Be prepare that you will make many mistakes for the coming investment decisions. This is unavoidable. Warren Buffett did quite of number of mistakes, so did I. Though making those stupid mistakes, we learnt, we learnt by hard. One must not misinterpret that I am encouraging that we must make a lot of mistakes in order to be succeed in investment. As I mentioned, making mistakes is unavoidable, but one must make sure that the mistake that he made would not failed him forever. History already showed a harsh reality where the investors of Long Term Capital Management (LTCM) lost billions of dollars as well as Japanese real estate investors who also suffered same fate as his counterparts in LTCM. Reason? Over leverage.
“An account without accountability is just a number games, in which it serves other than none, entertainment purpose for you.”Often, individual investors fall into the prey of their predators in Wall Street. While the parties who manage the company account with “Creative Accounting” should be blamed for the fraud, the investors should not be left from the responsibility for the fraud. In the world of hoping for short term quick profit from the stock market, there is only one way to fulfill the hope: by cooking the book. Thus, the parties found hundred ways to inflate the reported earnings of the company to fulfill the consensus estimate and thus jerking up the stock price. The manipulated price would not long last. Sooner or later, the factor that determines the price of the stock lays no other places but in its ability to create a value to the society. People tend to forget about this reality and hope for unrealistic continuous earnings growth.

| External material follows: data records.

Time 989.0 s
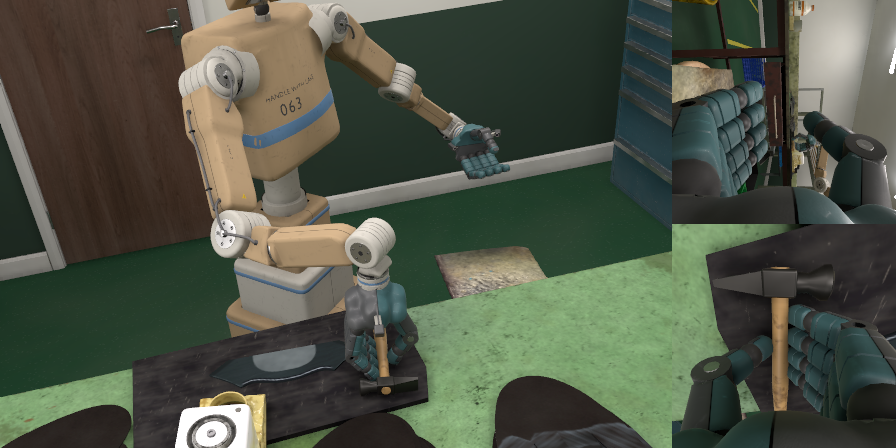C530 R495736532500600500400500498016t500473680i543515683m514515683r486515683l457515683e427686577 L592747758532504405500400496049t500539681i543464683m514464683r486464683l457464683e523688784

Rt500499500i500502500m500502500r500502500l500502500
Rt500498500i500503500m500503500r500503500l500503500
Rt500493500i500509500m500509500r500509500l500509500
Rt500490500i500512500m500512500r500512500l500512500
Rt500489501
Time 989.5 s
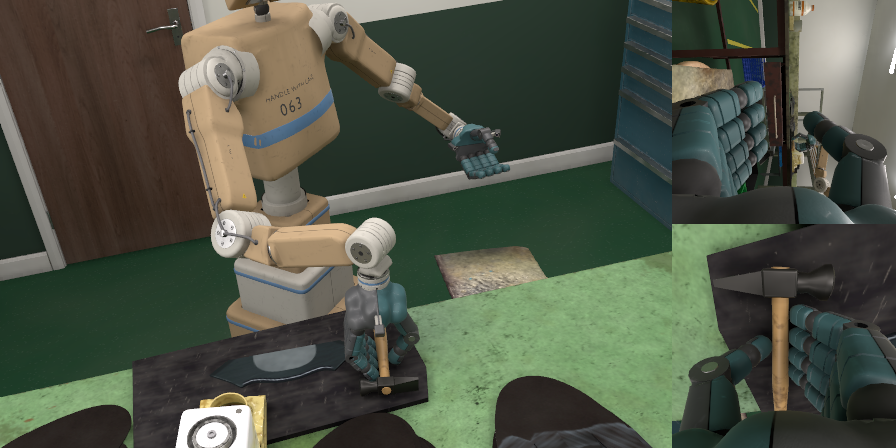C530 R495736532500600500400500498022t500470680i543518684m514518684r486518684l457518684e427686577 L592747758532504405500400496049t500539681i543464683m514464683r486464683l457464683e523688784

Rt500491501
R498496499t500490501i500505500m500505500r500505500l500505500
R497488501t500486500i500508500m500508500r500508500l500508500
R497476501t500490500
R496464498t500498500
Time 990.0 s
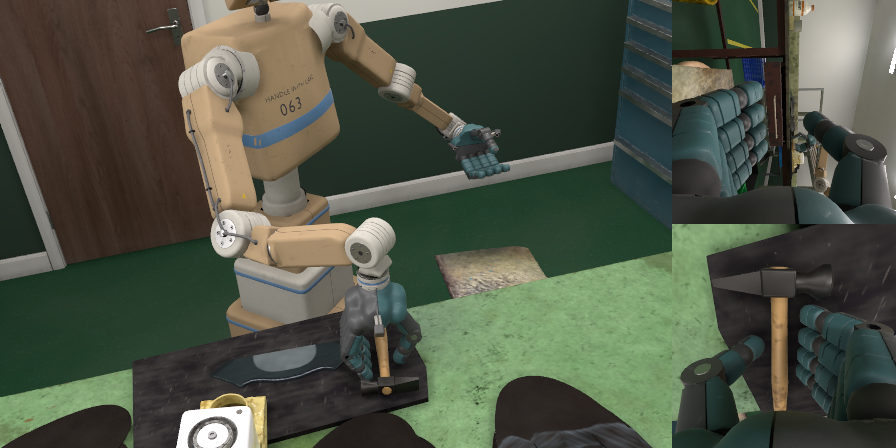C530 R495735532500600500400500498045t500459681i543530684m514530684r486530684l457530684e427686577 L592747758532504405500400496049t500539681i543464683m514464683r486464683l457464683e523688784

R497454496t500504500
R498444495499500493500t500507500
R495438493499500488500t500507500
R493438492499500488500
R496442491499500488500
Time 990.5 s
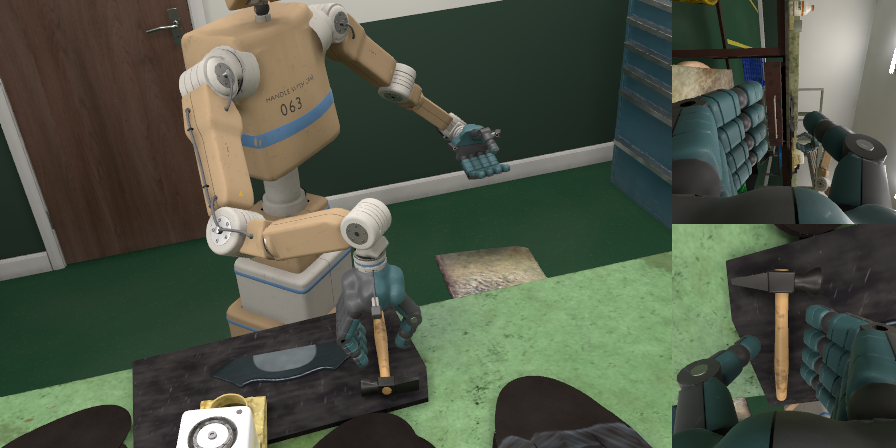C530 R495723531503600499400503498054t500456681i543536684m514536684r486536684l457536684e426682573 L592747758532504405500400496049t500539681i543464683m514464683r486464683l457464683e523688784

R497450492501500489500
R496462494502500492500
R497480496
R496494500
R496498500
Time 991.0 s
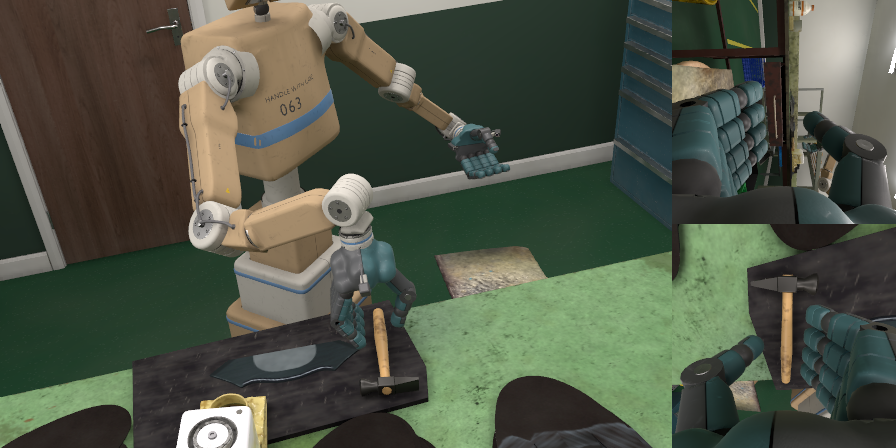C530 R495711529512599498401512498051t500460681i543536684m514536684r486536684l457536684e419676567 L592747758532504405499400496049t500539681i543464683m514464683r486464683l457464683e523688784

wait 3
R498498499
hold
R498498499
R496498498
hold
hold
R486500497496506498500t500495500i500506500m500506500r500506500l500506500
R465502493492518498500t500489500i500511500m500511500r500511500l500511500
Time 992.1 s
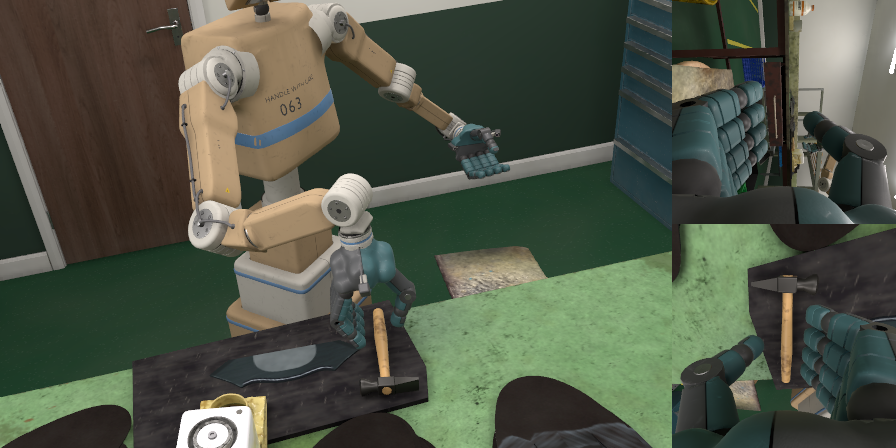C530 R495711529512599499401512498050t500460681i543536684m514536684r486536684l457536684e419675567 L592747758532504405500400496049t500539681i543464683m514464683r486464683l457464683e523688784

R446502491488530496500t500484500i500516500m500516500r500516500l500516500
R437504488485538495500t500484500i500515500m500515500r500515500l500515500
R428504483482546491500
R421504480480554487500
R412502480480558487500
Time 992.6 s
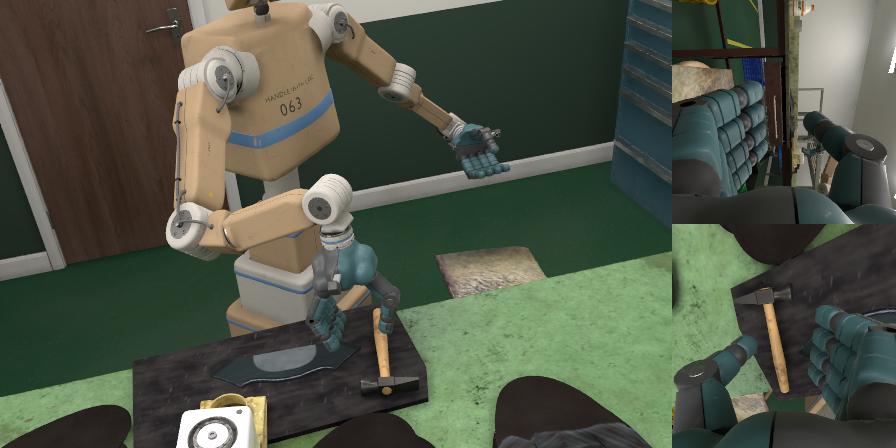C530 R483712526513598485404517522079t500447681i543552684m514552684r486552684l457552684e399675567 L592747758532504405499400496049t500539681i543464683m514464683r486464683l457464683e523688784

In nature, there is a cycle: the day would be last with night; the last of winter would be followed by spring. So, in business. Businesses rise and fall, only businesses that create values could last longer than ordinary businesses. The success of the businesses would not bear fruit in quarters, but in years. Hoping for quick result would only bring disappointment to the investors and the hope is just merely a utopian hope, the hope that does not exist in the reality.
60s - With the youth revolution, a wave of shiny new IPOs came to market early in the decade. Company names ending in '__onics'.
90s - '.com' replaced '__onics' after 30 years. New Economy emerged.
2020 - Companies with the name attached with "Bio__" or even "Martian Explorer".

Who knows this might be happen in our life time. Every time when there is a technological breakthrough, people would be brain-washed that "This time is different!", "Old methods of valuing no longer applicable"...etc. While the new discoveries or technological breakthrough would certainly change the live of humanity, it is not necessarily enhance the value of shareholder. Look back to the history, railroad is a breakthrough of transportation in 19th century but did it bring the fortune to the one who invested on it? How about airplane? Airplane is the wonderful vehicle that shorten a distance between continental and encourages a mixtures of people around the world. But, did the creation of airplane and later on airlines companies bring value to its shareholder? With the myth of "We are buying long term. The price will always increase." How "long" the "long term" meant? 100 years is not enough?
Thus, as an intelligent investor, a prerequisite for the success of an investment is know how to filtered out all noises around us. This is to ensure us become a prey of the predators in the jungle of Wall Street.